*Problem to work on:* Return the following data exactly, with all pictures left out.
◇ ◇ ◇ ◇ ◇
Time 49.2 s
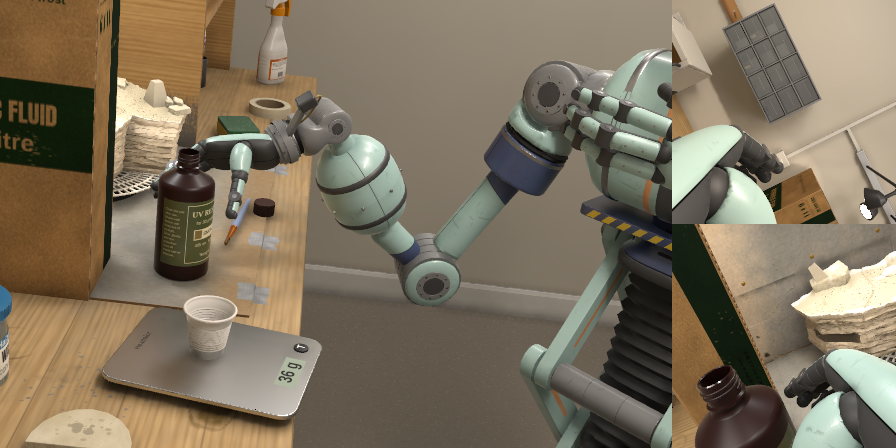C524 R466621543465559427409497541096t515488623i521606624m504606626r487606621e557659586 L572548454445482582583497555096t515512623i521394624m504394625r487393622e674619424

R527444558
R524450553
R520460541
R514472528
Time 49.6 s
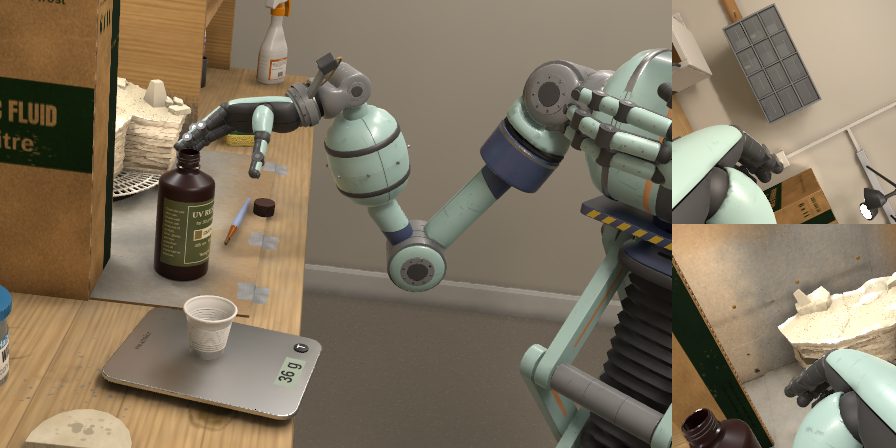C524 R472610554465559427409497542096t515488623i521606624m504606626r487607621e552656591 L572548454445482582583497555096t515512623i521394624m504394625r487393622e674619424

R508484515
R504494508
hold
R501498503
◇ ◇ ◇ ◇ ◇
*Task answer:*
Time 49.2 s
C524 R466621543465559427409497541096t515488623i521606624m504606626r487606621e557659586 L572548454445482582583497555096t515512623i521394624m504394625r487393622e674619424

R527444558
R524450553
R520460541
R514472528
Time 49.6 s
C524 R472610554465559427409497542096t515488623i521606624m504606626r487607621e552656591 L572548454445482582583497555096t515512623i521394624m504394625r487393622e674619424

R508484515
R504494508
hold
R501498503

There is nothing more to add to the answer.